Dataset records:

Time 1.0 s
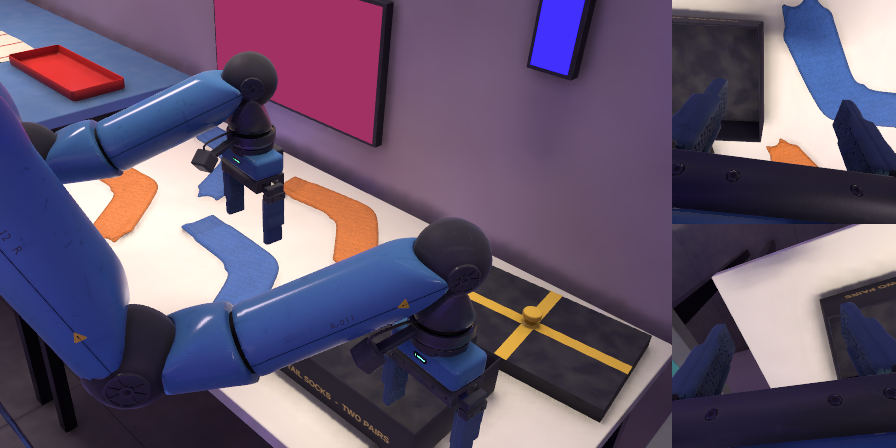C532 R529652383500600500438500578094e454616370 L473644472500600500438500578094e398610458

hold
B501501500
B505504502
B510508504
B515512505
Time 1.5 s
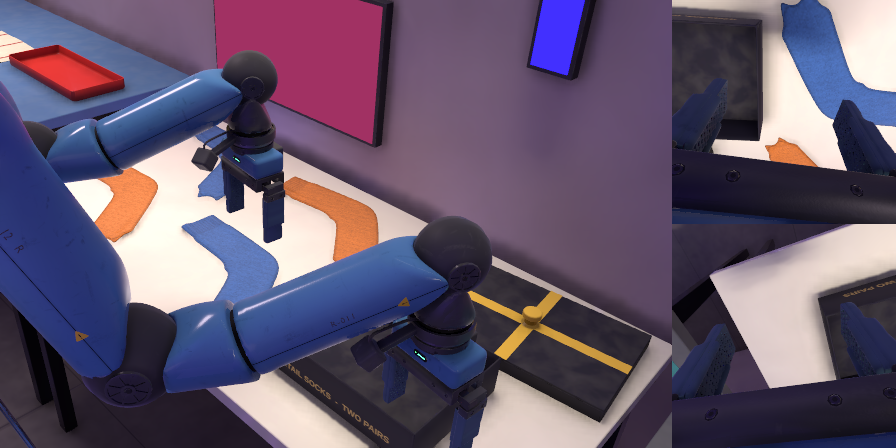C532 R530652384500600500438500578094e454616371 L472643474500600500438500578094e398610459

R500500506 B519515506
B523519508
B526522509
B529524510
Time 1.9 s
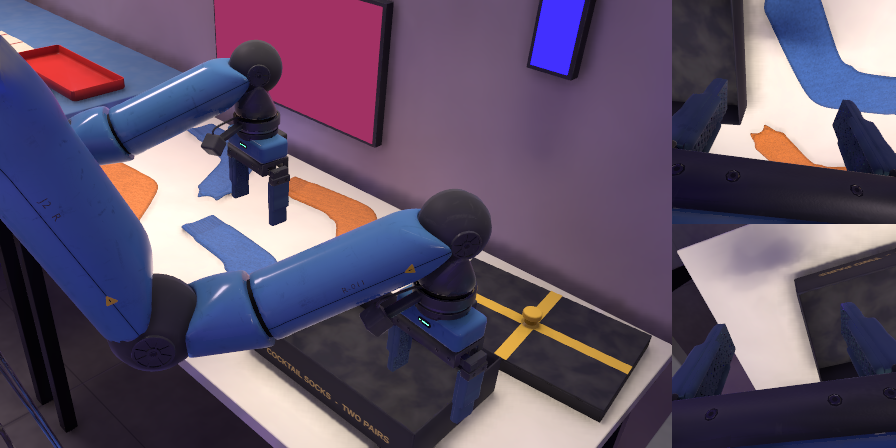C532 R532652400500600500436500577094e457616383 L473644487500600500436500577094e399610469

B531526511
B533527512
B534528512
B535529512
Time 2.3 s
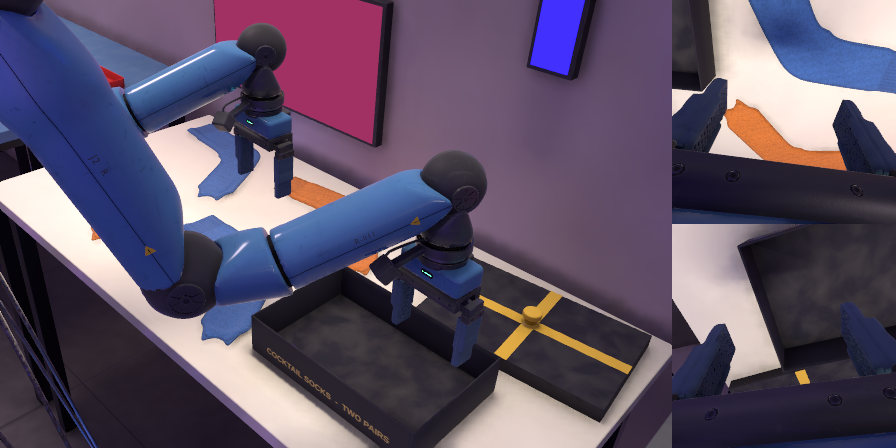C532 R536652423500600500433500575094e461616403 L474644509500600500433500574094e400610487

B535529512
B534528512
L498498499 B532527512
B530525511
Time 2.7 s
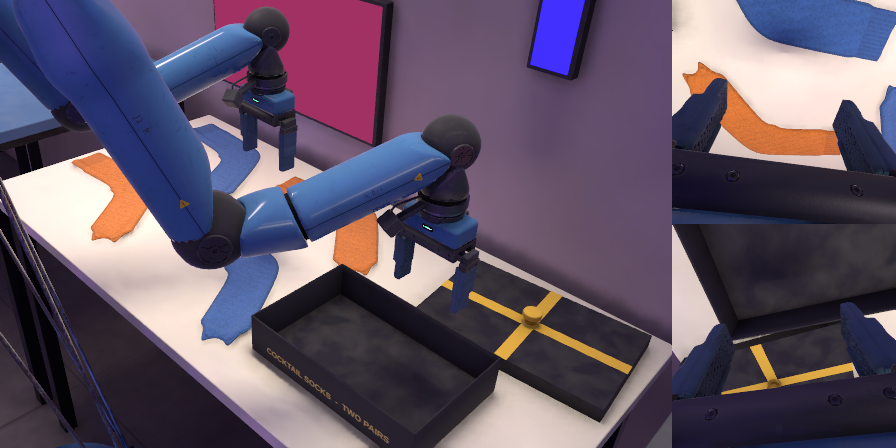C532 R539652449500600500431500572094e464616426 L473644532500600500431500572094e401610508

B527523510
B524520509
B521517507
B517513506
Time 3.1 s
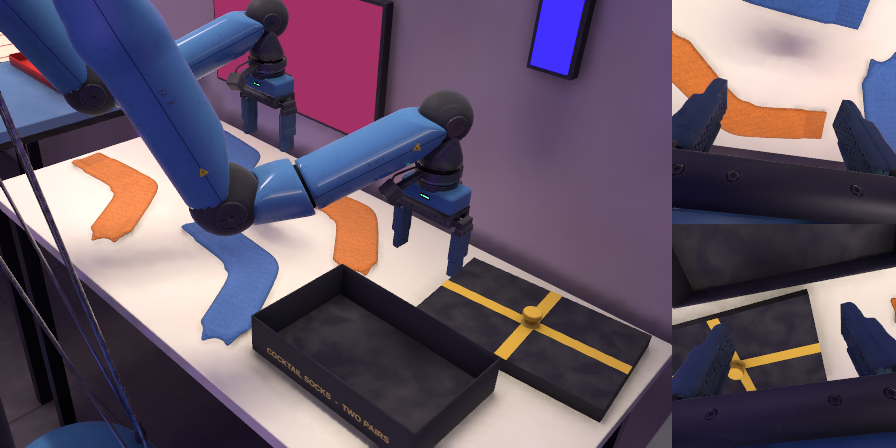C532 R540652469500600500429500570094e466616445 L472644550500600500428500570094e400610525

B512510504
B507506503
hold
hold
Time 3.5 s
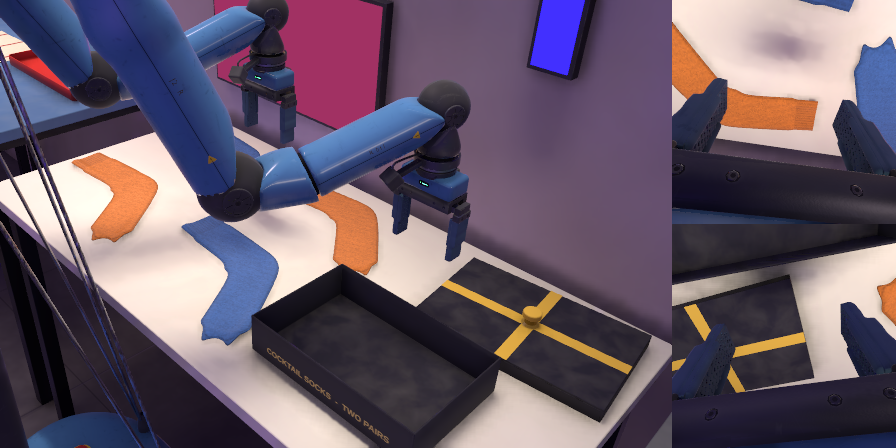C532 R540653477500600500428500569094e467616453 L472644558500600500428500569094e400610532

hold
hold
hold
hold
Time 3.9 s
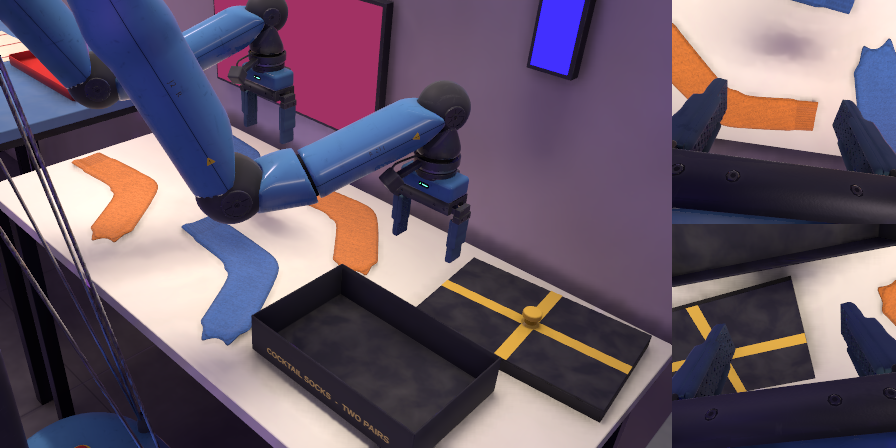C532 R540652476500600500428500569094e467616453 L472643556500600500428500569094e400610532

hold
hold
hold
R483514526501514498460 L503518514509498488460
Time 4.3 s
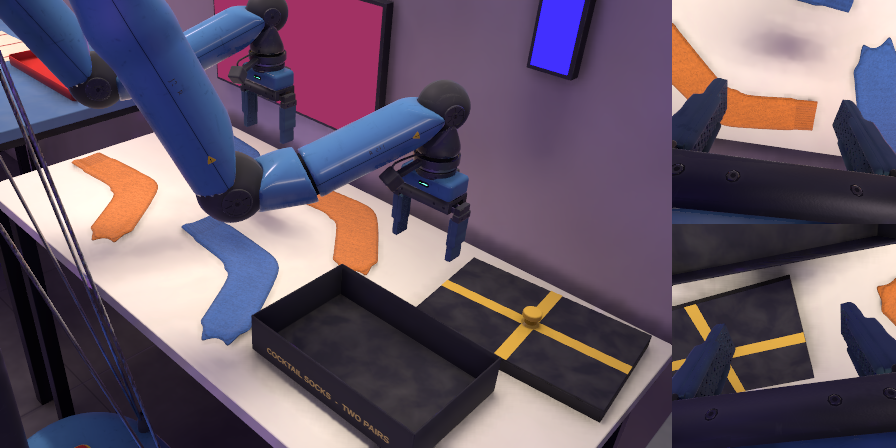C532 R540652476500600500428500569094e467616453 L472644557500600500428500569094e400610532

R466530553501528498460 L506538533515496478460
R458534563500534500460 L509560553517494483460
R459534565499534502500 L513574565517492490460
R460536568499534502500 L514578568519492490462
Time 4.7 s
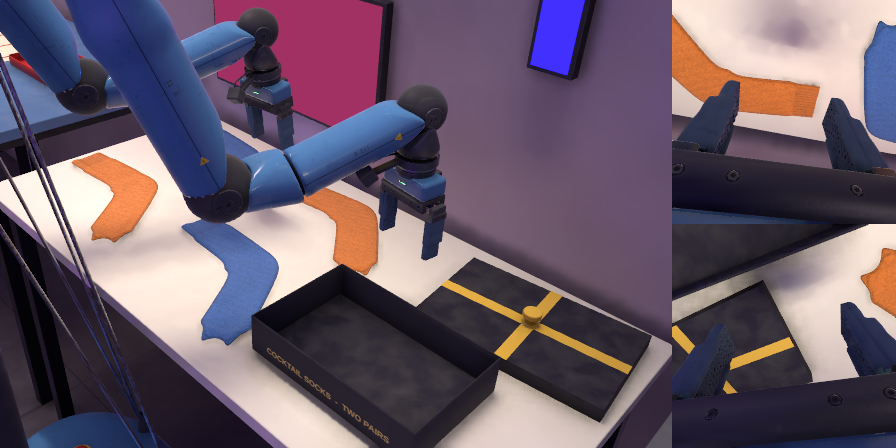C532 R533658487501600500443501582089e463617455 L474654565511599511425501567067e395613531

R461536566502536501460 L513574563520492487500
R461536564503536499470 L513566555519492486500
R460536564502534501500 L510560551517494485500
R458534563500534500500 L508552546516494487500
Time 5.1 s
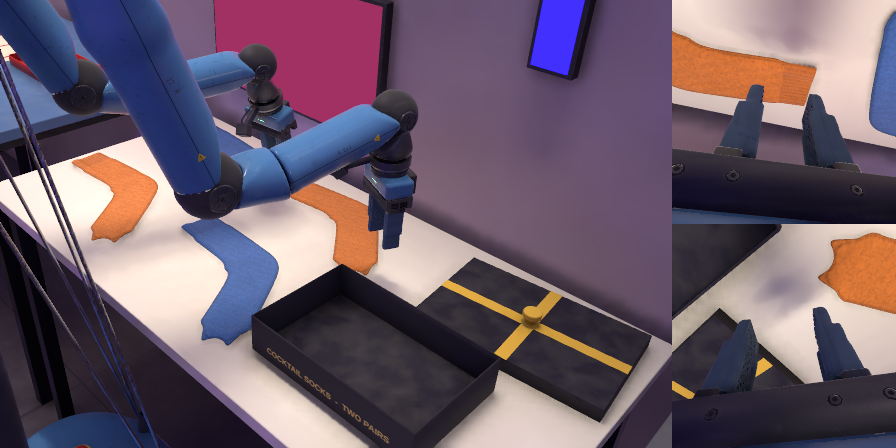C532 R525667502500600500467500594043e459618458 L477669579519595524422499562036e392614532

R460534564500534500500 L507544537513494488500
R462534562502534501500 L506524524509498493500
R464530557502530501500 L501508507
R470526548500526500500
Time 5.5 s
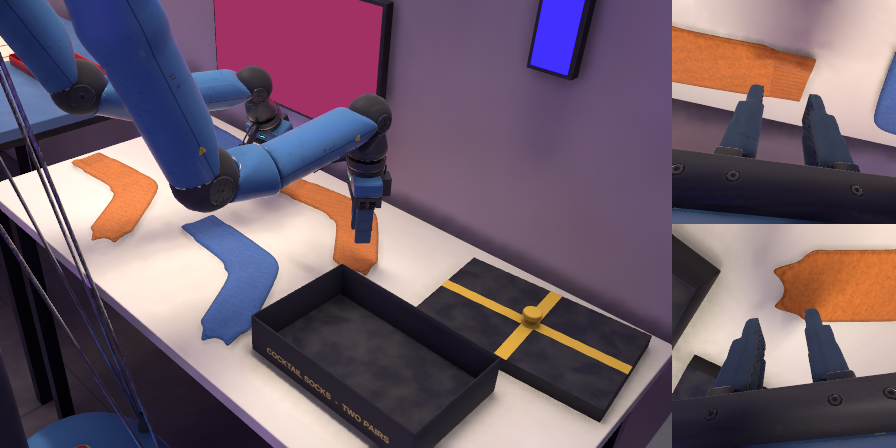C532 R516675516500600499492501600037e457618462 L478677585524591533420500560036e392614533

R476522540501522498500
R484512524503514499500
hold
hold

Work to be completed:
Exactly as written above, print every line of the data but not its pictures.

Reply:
Time 1.0 s
C532 R529652383500600500438500578094e454616370 L473644472500600500438500578094e398610458

hold
B501501500
B505504502
B510508504
B515512505
Time 1.5 s
C532 R530652384500600500438500578094e454616371 L472643474500600500438500578094e398610459

R500500506 B519515506
B523519508
B526522509
B529524510
Time 1.9 s
C532 R532652400500600500436500577094e457616383 L473644487500600500436500577094e399610469

B531526511
B533527512
B534528512
B535529512
Time 2.3 s
C532 R536652423500600500433500575094e461616403 L474644509500600500433500574094e400610487

B535529512
B534528512
L498498499 B532527512
B530525511
Time 2.7 s
C532 R539652449500600500431500572094e464616426 L473644532500600500431500572094e401610508

B527523510
B524520509
B521517507
B517513506
Time 3.1 s
C532 R540652469500600500429500570094e466616445 L472644550500600500428500570094e400610525

B512510504
B507506503
hold
hold
Time 3.5 s
C532 R540653477500600500428500569094e467616453 L472644558500600500428500569094e400610532

hold
hold
hold
hold
Time 3.9 s
C532 R540652476500600500428500569094e467616453 L472643556500600500428500569094e400610532

hold
hold
hold
R483514526501514498460 L503518514509498488460
Time 4.3 s
C532 R540652476500600500428500569094e467616453 L472644557500600500428500569094e400610532

R466530553501528498460 L506538533515496478460
R458534563500534500460 L509560553517494483460
R459534565499534502500 L513574565517492490460
R460536568499534502500 L514578568519492490462
Time 4.7 s
C532 R533658487501600500443501582089e463617455 L474654565511599511425501567067e395613531

R461536566502536501460 L513574563520492487500
R461536564503536499470 L513566555519492486500
R460536564502534501500 L510560551517494485500
R458534563500534500500 L508552546516494487500
Time 5.1 s
C532 R525667502500600500467500594043e459618458 L477669579519595524422499562036e392614532

R460534564500534500500 L507544537513494488500
R462534562502534501500 L506524524509498493500
R464530557502530501500 L501508507
R470526548500526500500
Time 5.5 s
C532 R516675516500600499492501600037e457618462 L478677585524591533420500560036e392614533

R476522540501522498500
R484512524503514499500
hold
hold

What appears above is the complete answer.